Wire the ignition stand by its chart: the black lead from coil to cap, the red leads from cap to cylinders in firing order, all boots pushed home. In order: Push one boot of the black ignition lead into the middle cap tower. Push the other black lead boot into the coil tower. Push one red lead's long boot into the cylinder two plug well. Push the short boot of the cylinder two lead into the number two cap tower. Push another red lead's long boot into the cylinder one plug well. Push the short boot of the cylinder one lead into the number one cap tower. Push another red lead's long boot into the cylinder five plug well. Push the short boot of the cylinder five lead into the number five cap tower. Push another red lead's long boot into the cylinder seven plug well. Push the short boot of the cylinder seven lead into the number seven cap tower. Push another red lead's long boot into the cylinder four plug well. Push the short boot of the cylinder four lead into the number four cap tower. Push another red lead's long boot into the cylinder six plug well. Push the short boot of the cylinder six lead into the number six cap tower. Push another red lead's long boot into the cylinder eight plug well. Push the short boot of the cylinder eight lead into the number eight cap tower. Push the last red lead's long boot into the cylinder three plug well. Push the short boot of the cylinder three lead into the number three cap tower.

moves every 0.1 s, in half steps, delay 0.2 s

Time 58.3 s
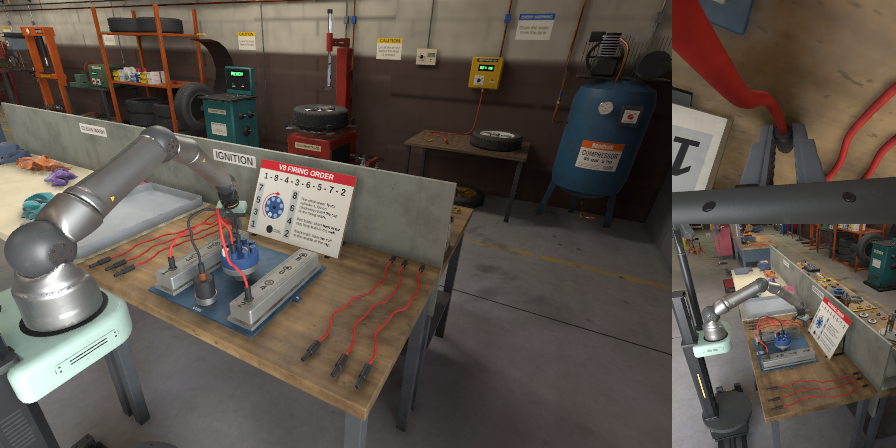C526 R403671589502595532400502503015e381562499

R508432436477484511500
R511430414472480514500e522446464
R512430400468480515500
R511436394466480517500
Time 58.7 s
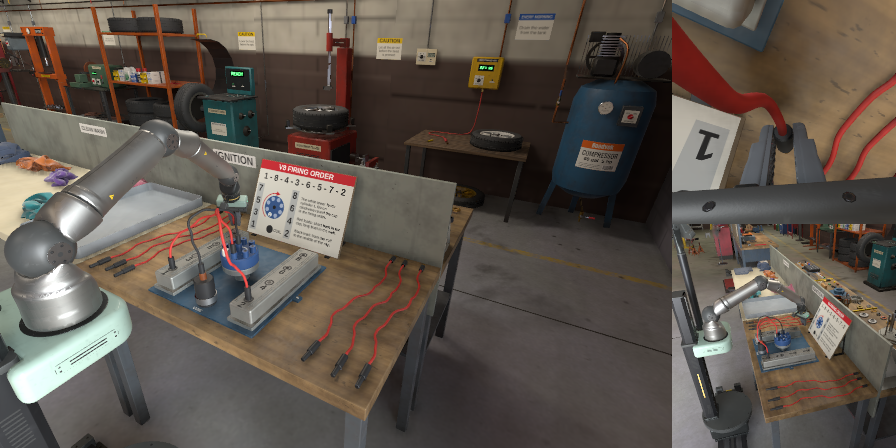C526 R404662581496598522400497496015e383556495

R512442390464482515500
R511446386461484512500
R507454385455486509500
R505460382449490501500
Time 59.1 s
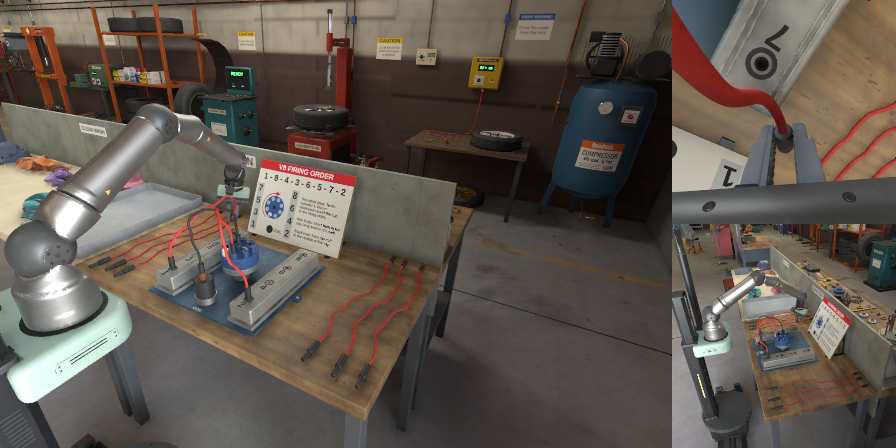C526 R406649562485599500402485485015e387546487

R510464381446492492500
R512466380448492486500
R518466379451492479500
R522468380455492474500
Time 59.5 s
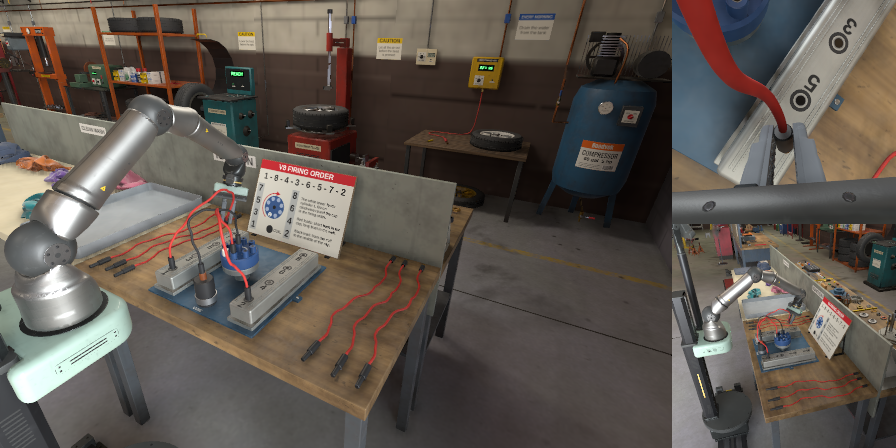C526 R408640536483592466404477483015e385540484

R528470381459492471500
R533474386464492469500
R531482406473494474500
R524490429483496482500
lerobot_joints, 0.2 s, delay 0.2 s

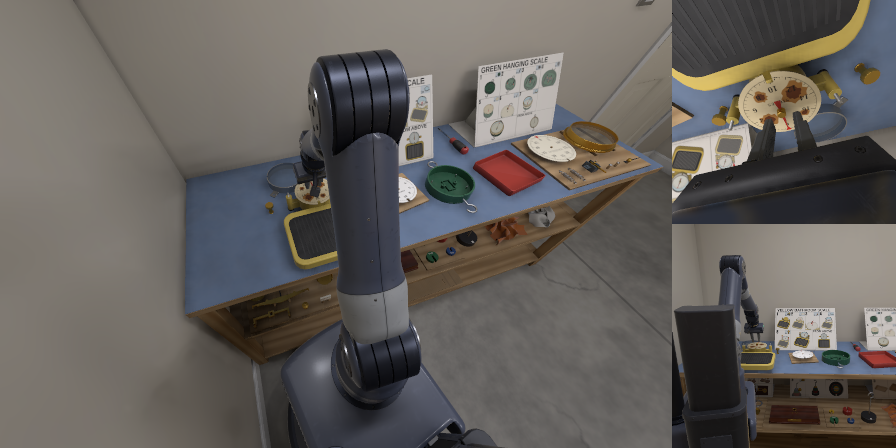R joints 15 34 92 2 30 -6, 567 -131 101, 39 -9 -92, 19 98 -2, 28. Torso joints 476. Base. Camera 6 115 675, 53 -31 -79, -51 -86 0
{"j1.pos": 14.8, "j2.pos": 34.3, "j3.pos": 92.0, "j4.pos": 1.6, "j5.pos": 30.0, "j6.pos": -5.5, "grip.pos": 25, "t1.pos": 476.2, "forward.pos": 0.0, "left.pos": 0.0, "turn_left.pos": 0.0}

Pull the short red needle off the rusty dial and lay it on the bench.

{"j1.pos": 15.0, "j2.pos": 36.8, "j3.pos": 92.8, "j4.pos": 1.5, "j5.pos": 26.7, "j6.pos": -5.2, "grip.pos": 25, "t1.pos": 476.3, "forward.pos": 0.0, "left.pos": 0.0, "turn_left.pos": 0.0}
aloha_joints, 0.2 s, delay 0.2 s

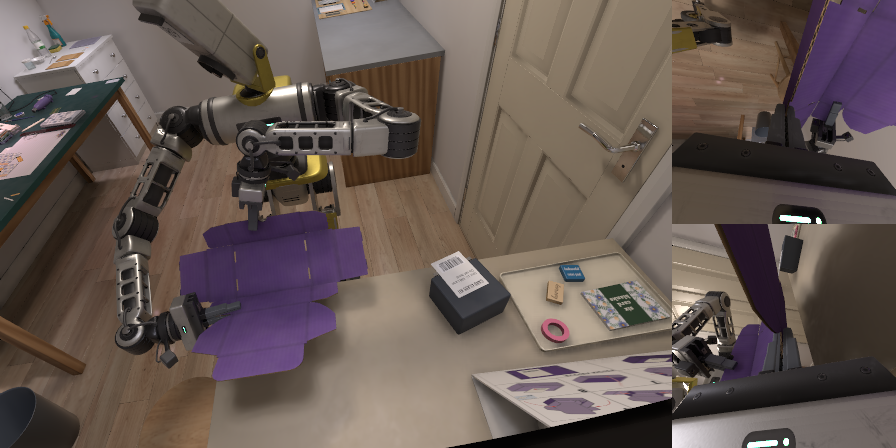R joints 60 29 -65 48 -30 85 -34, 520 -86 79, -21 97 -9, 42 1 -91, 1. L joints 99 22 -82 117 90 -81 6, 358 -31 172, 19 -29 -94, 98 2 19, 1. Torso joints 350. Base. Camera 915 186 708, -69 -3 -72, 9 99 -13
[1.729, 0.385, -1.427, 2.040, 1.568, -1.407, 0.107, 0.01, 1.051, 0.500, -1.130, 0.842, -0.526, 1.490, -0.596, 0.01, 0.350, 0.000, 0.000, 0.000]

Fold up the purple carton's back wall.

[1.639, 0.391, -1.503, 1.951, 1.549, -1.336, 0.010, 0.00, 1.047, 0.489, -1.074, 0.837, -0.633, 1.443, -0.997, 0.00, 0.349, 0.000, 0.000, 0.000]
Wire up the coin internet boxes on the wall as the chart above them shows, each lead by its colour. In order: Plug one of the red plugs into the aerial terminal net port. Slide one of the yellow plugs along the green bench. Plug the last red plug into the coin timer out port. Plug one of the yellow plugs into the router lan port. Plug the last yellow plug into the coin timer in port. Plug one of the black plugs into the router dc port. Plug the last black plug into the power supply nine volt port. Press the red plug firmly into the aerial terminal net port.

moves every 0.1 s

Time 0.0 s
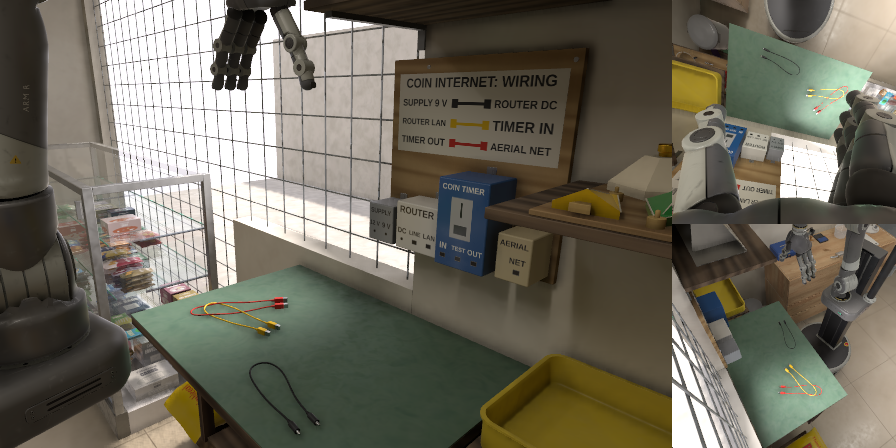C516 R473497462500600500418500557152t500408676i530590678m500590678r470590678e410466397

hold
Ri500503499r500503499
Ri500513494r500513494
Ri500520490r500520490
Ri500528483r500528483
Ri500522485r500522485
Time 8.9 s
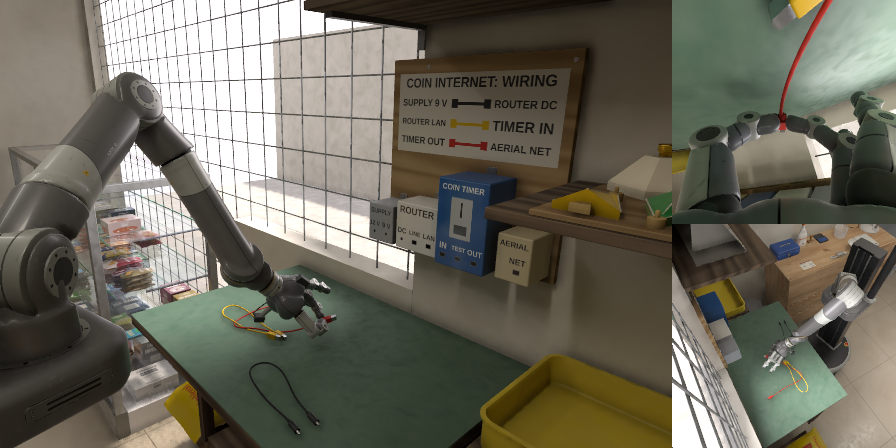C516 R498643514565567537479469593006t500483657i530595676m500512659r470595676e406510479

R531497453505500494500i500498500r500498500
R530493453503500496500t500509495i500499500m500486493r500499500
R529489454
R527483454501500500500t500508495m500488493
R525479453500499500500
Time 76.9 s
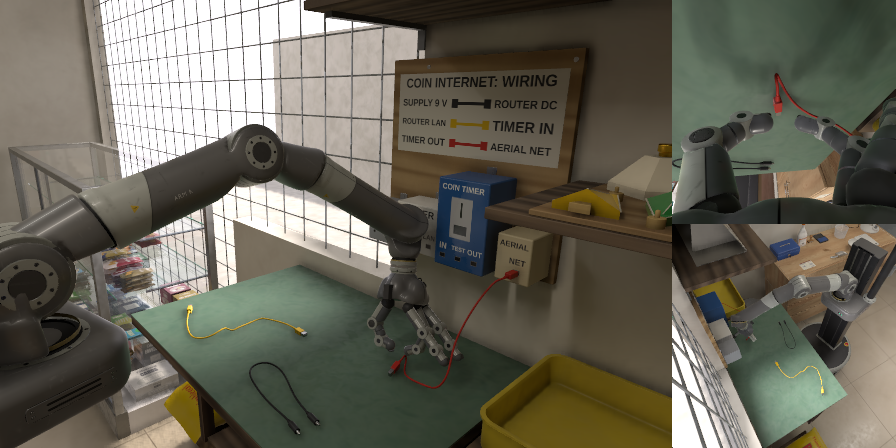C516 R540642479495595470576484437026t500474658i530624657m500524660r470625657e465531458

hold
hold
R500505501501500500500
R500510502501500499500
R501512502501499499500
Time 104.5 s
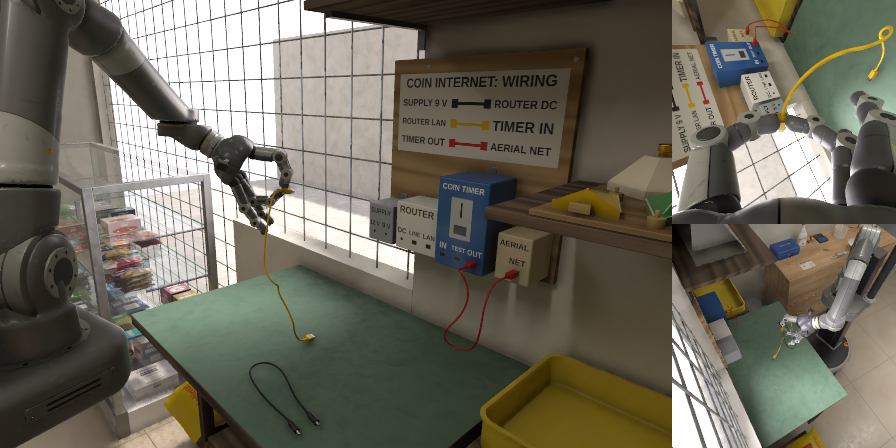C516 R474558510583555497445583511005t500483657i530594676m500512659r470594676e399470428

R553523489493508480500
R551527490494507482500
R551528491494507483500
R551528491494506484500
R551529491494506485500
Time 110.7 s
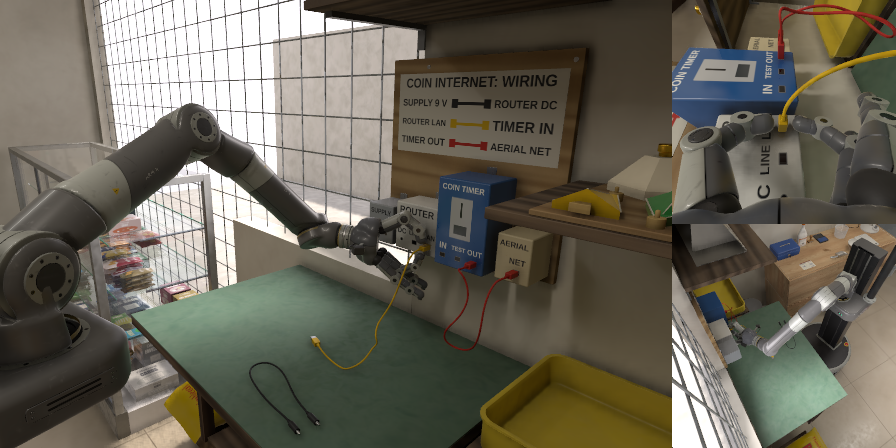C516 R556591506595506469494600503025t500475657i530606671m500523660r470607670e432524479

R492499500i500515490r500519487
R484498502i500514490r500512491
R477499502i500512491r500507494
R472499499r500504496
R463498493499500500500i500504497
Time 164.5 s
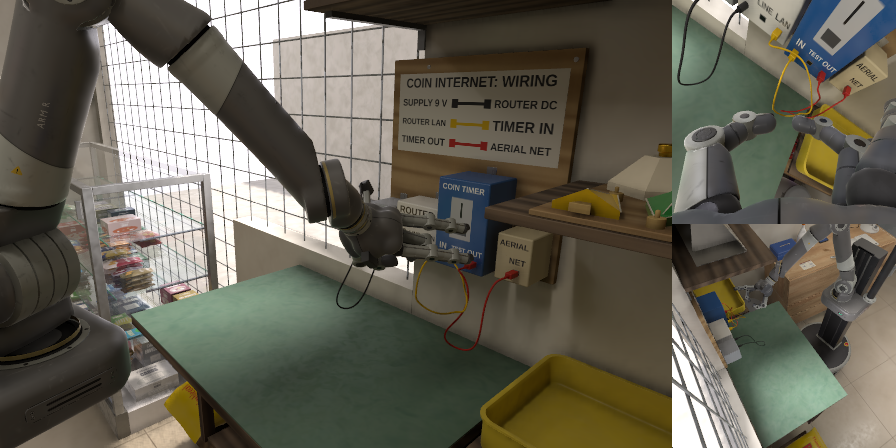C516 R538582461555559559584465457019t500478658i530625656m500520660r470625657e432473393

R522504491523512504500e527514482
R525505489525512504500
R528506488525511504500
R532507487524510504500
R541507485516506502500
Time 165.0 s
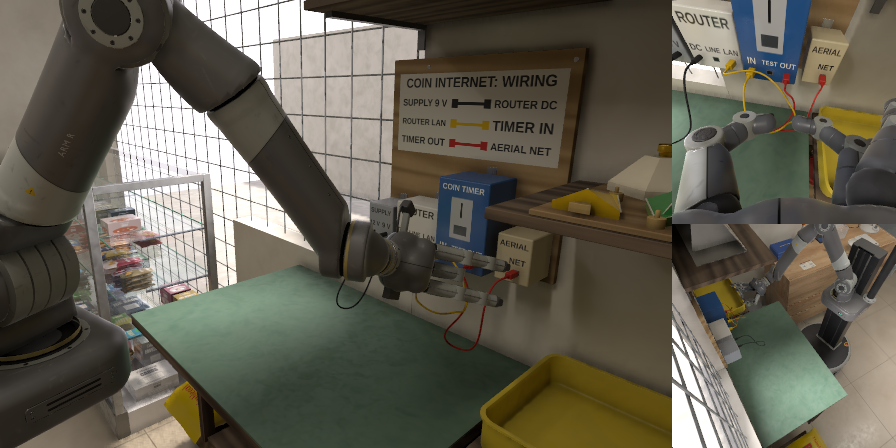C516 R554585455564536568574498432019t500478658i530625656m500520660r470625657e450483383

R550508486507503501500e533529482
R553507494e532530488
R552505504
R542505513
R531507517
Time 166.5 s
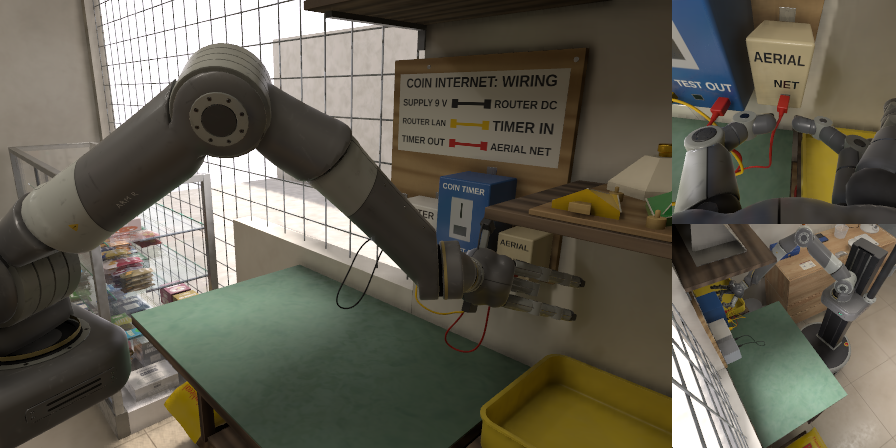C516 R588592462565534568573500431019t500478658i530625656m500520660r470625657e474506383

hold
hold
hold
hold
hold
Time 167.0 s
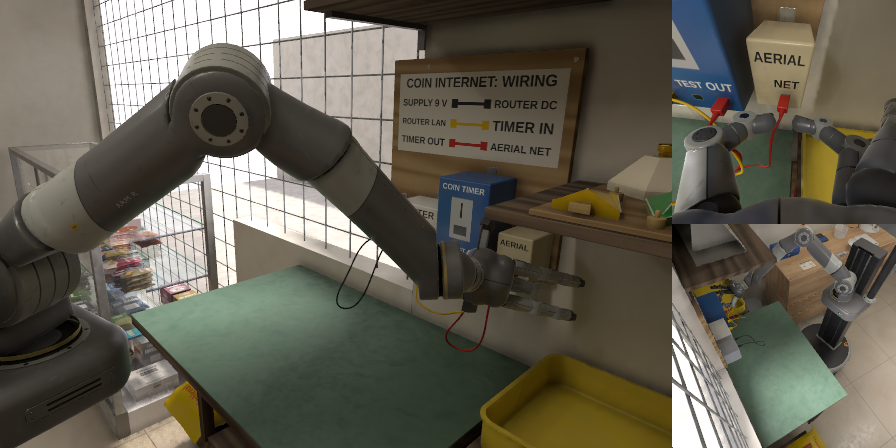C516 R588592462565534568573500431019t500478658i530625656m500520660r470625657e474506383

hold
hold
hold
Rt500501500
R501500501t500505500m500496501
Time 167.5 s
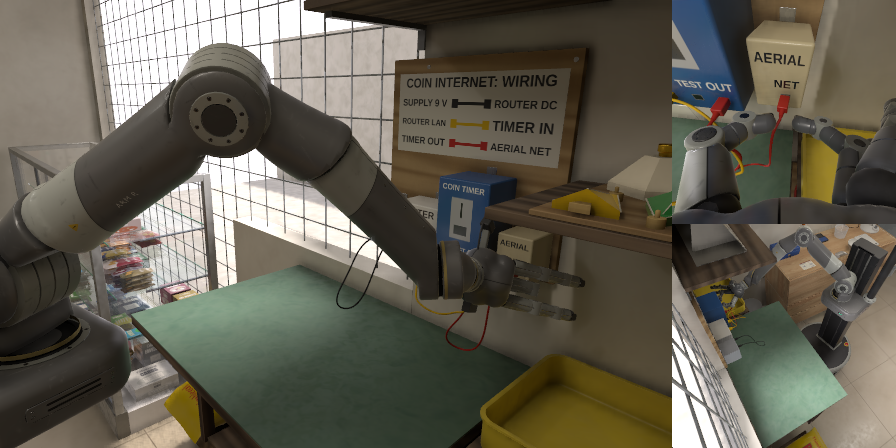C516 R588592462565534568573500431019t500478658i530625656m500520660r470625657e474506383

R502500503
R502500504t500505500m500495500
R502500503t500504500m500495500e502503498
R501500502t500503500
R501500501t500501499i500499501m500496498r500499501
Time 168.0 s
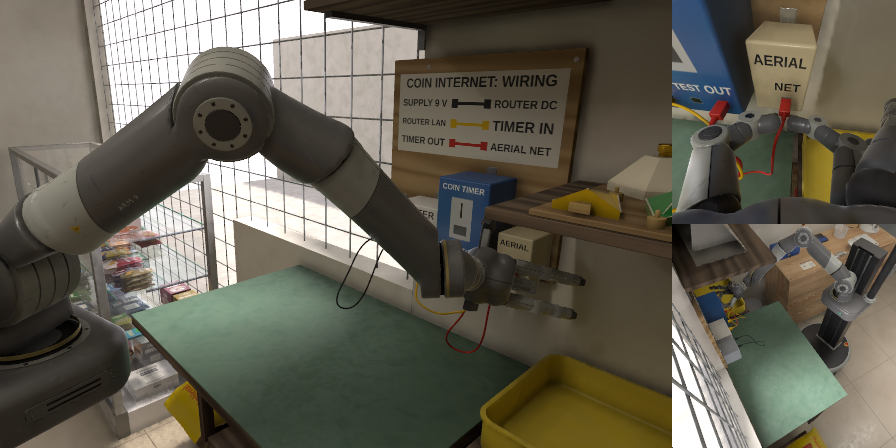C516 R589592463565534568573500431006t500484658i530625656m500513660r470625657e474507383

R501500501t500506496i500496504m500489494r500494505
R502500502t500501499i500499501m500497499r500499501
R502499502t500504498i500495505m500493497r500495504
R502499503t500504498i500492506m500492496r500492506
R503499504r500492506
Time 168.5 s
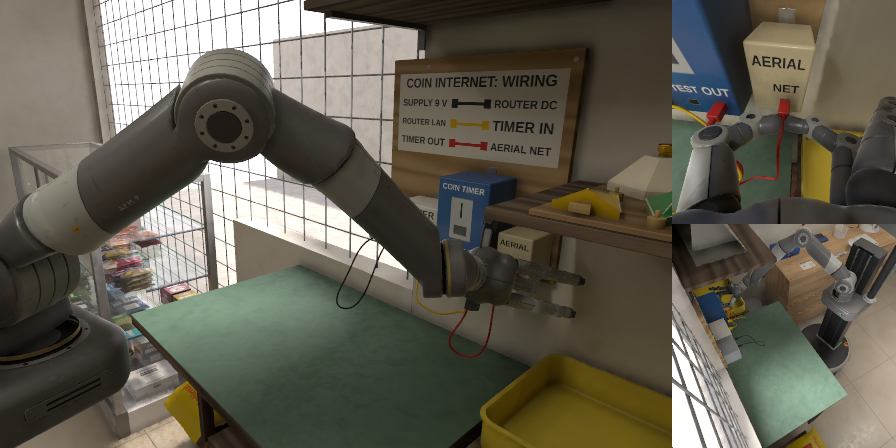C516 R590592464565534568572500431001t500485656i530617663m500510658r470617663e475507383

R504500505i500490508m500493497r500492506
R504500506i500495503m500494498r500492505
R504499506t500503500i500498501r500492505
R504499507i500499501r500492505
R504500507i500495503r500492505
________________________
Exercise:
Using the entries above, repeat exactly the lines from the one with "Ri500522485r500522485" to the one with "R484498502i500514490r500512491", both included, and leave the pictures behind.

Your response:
Ri500522485r500522485
Time 8.9 s
C516 R498643514565567537479469593006t500483657i530595676m500512659r470595676e406510479

R531497453505500494500i500498500r500498500
R530493453503500496500t500509495i500499500m500486493r500499500
R529489454
R527483454501500500500t500508495m500488493
R525479453500499500500
Time 76.9 s
C516 R540642479495595470576484437026t500474658i530624657m500524660r470625657e465531458

hold
hold
R500505501501500500500
R500510502501500499500
R501512502501499499500
Time 104.5 s
C516 R474558510583555497445583511005t500483657i530594676m500512659r470594676e399470428

R553523489493508480500
R551527490494507482500
R551528491494507483500
R551528491494506484500
R551529491494506485500
Time 110.7 s
C516 R556591506595506469494600503025t500475657i530606671m500523660r470607670e432524479

R492499500i500515490r500519487
R484498502i500514490r500512491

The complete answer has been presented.